In this experiment, a PG is recorded in an LC cell (Fig. 2). One substrate is coated with a photosensitive azo dye-doped PVA film, whereas the other is a homogeneous PVA surface made by rubbing. Two coherent, orthogonally circularly polarized beams are incident onto the cell from the command substrate, and produce a polarization modulation on the command surface. The periodically modulated polarization induces periodical re-orientation of dyes via the photo-isomerization effect, which then realign the LCs in contact with the command surface, giving rise to a liquid crystal PG. A simulation that is based on the finite-difference time-domain method, which accounts for the structure, demonstrates the propagation of waves in the LC grating and explains the experimental results.
The Jones matrix formalism is commonly used in analyzing the wave behavior through a LC cell that exhibits one-dimensional (1D) director change . However, in a complex structure that exhibits two-dimensional (2D) or three-dimensional (3D) director variation, the finite-difference time-domain (FDTD) approach is commonly adopted [8–10]. The director orientation in the PG herein is three-dimensional. Therefore, the polarization state and intensity of the diffracted beams are calculated using the FDTD method. A magnified image of a PG under a polarized optical microscope (POM) is used to infer the LC directors profile. The simulated results agree closely with the experimental results.
The LCs and azo-dyes used herein are K15 (from Merck) and methyl orange (MO, from Showa). Figure 1 presents the absorption spectrum of the MO/PVA (dissolved in dimethyl sulfoxide). Two indium-tin-oxide- (ITO-) coated glass slides, separated by two 25 µm-thick plastic spacers, are adopted to produce an empty cell. An alignment film PVA is coated onto one of the two ITO glass slides and rubbed. This surface is called the reference surface. The other is coated with an azo dye-doped PVA film, and is called the command surface. The concentration of MO doped in the PVA solution is ~0.75 wt%. The results for MO dye-doped PVA regarding photo-alignment on LCs are similar to those obtained from dye-doped polyimide (PI) . However, the baking temperature of a PVA film is about 120°C, which is much lower than that of a PI film (about 250 °C). Therefore, the PVA film is adopted to prevent the degradation of the dyes at high temperatures. Drops of LCs are then injected into the empty cell to produce a homogeneous sample. The LC molecules align with each other near the rubbed surface and extend through the bulk of the sample to another surface without the rubbed alignment of the film. The homogeneous alignment of the LC cell is confirmed using a conoscope.

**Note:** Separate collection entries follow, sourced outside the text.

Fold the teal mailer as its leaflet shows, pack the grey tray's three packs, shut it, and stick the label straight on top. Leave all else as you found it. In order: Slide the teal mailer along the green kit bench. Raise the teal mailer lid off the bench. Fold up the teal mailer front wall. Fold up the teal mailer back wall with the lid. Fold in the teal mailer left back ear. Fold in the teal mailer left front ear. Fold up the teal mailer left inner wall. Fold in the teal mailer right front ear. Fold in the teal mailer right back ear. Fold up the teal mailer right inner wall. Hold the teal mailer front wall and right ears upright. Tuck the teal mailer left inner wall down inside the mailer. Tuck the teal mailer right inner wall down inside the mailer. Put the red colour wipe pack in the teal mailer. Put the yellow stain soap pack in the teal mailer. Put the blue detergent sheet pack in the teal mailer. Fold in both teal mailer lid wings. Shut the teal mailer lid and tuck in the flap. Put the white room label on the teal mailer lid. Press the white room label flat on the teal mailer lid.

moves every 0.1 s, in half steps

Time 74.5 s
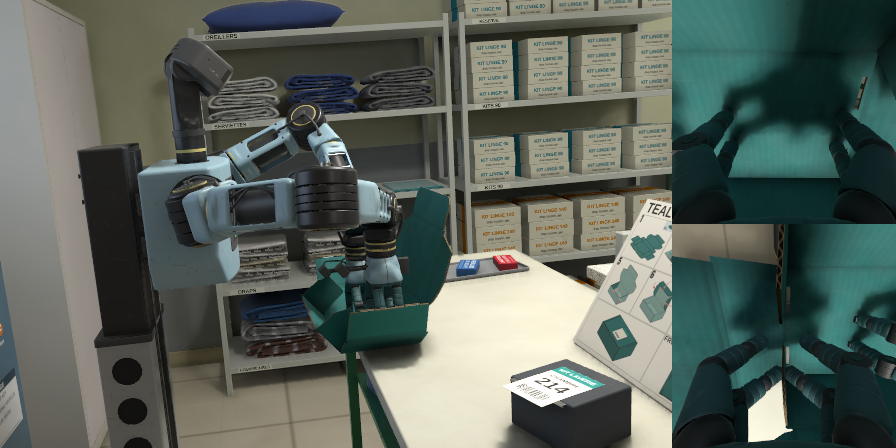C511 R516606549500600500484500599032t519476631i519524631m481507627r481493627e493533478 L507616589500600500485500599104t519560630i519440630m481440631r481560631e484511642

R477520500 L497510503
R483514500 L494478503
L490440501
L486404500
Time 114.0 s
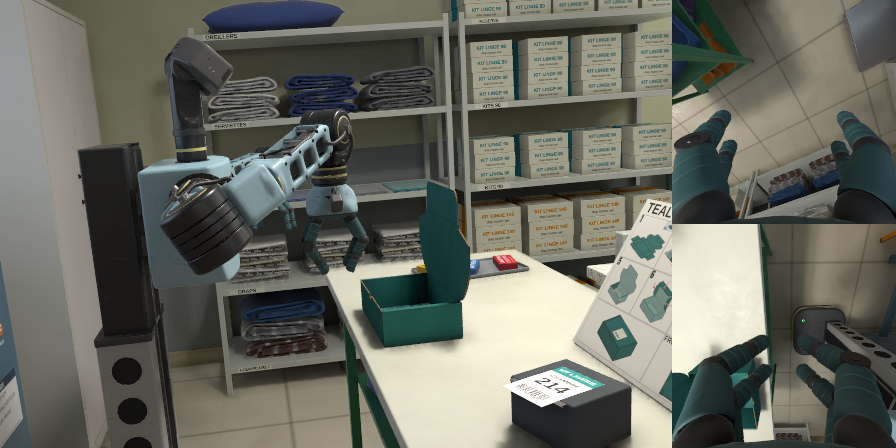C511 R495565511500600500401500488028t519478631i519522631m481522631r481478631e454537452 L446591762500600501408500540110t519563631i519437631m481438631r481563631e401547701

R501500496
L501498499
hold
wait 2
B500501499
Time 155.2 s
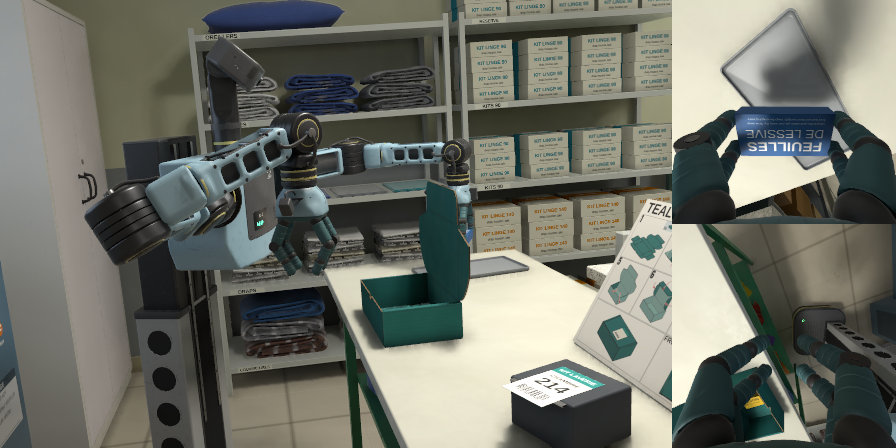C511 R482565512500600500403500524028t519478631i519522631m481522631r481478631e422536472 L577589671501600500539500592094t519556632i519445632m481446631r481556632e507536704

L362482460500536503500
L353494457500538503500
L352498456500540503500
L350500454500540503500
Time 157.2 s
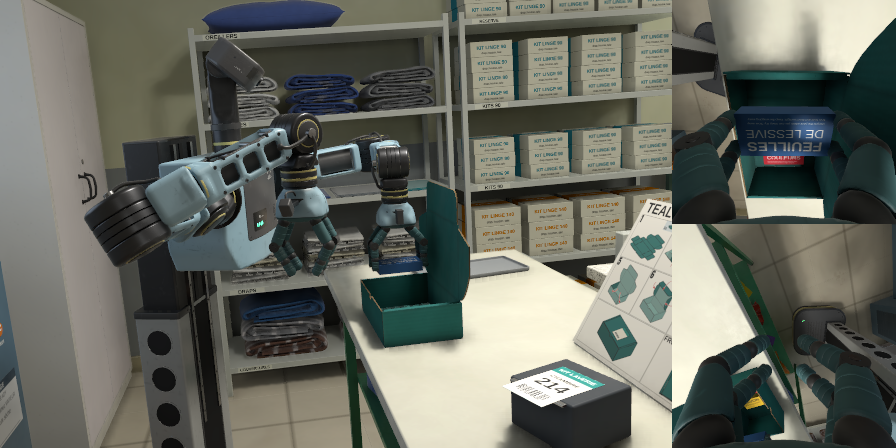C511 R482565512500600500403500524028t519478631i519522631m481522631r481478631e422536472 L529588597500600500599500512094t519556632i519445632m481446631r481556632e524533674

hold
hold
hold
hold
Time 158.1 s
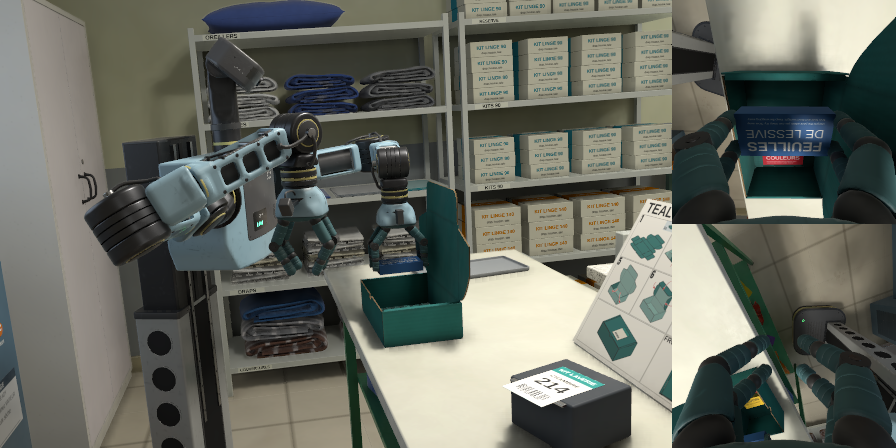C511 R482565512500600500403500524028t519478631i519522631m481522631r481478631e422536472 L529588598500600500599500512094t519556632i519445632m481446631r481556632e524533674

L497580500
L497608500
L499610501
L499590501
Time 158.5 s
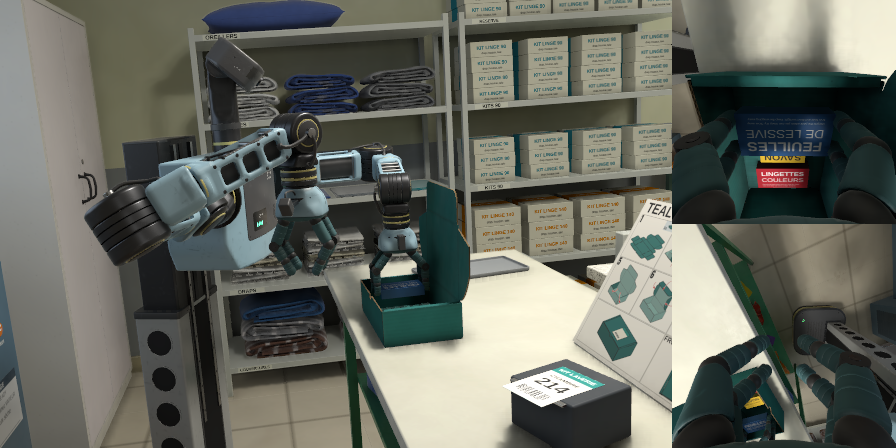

With reference to Fig. 2, a linearly polarized Ar-ion laser (λ=514.5 nm) is split into two equally intense beams with a total intensity of 1 W/cm2. The two beams, each passing through a quarter-wave plate, become orthogonally circularly polarized, and are incident onto the cell from the command substrate with an intersection angle α of ~2°. Therefore, the grating spacing is theoretically ~14.7 µm. The cell is illuminated for 1 h to fabricate a PG.
Photo-induced birefringence and dichroism are associated with the trans-cis-trans photoisomerization alignment of the azo dye. The mechanism of reorientation is associated with the photoisomerization alignment of the MO azo dyes, such that their long axes are perpendicular to the polarization of the incident light after many trans-cis photoisomerization cycles. The LC molecules near the command surface are then reoriented by the dyes such that the director of the LCs is perpendicular to the polarization of the local exciting light , and the LCs close to the reference surface retain their orientation because of the strong anchoring force that is exerted by the rubbed PVA surface. Since the interference between two coherent orthogonally circularly polarized beams generates the exciting light on the command surface, the light-intensity is constant as the polarization is periodically modulated, as shown in Fig. 2. Therefore, a PG is fabricated. Figures 3(a) and (b) present images observed under a POM with crossed and parallel polarizers, respectively. Figure 3 indicates that the grating spacing is ~15.4 µm, which value was theoretically predicted. Notably, obvious disclination lines were present in the spacings in Fig. 3(a). The brightness in the center between the two adjacent disclination lines is low, and increases slowly toward the lines. This result is reasonable, since the LCs of the formed PG (Fig. 2) on one substrate are uni-directionally parallel to the surface, while the other substrate is rotated. The parallel alignment regions are dark, and become brighter as the twisted angle increases under cross-polarizers.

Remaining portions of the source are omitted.